Я прожила в Сирии два с половиной года, вернулась в Москву, обставила новую квартиру, перевезла туда маленького Аркашку, и у меня началась совсем другая жизнь.
Муж моей сестры, Владимир Николаевич Ягодкин, в 1977 году уже оказался на пенсии. Он болел диабетом и поэтому рано ушел с работы. Последнее, что он успел сделать для меня, – пристроить в газету «Вечерняя Москва» корреспондентом на гонорарной оплате. Мне не дали постоянного оклада. Что натопаешь, то и полопаешь, журналиста ноги кормят – это про корреспондента на гонорарной оплате. Получает он деньги лишь за опубликованные статьи, и все. Сотрудники, сидевшие на твердом окладе, были намного богаче. Вообще говоря, они могли ничего не писать, валять весь месяц ваньку, но два раза, пятого и пятнадцатого числа, подойти к кассе и получить свои сто двадцать рублей. Если же им еще выписывался и гонорар, то сумма вознаграждения возрастала на сорок-пятьдесят целковых.
Я же получала только те целковые, без оклада.
Очень хорошо помню свой первый день в «Вечерке». Меня привели в отдел информации и явили пред светлые очи заведующего Володи Пахомова.

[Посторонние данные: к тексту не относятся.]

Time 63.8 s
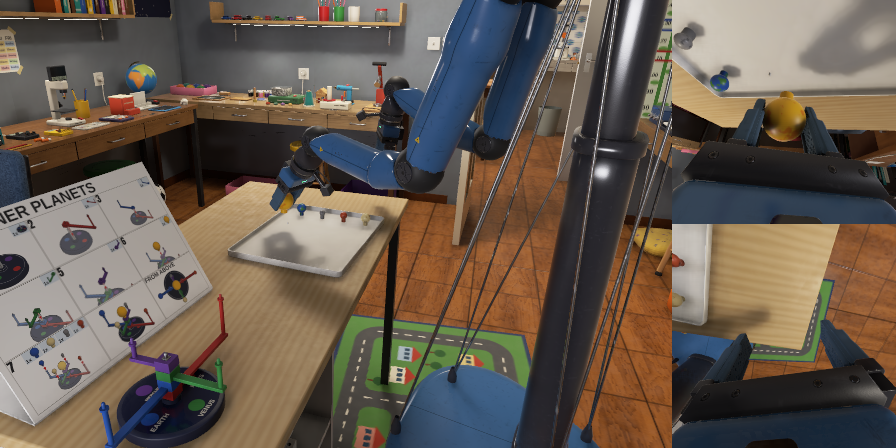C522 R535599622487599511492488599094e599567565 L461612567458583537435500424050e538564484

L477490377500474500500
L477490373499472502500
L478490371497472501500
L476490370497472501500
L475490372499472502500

Володе было тогда сорок лет с гаком, мне двадцать пять.
Пахомов, толстый, лысый, мрачный, страшно похожий на бегемота, пожевал губами и сказал:
– Ну… не знаю, чем ты тут станешь заниматься… Начальству видней… ладно, привели – работай. Только прописаться надо.
Я сгоняла в магазин, купила водки и немудреной закуски. Сотрудники тщательно заперли дверь, разлили «огненную воду» и выжидательно уставились на новенькую.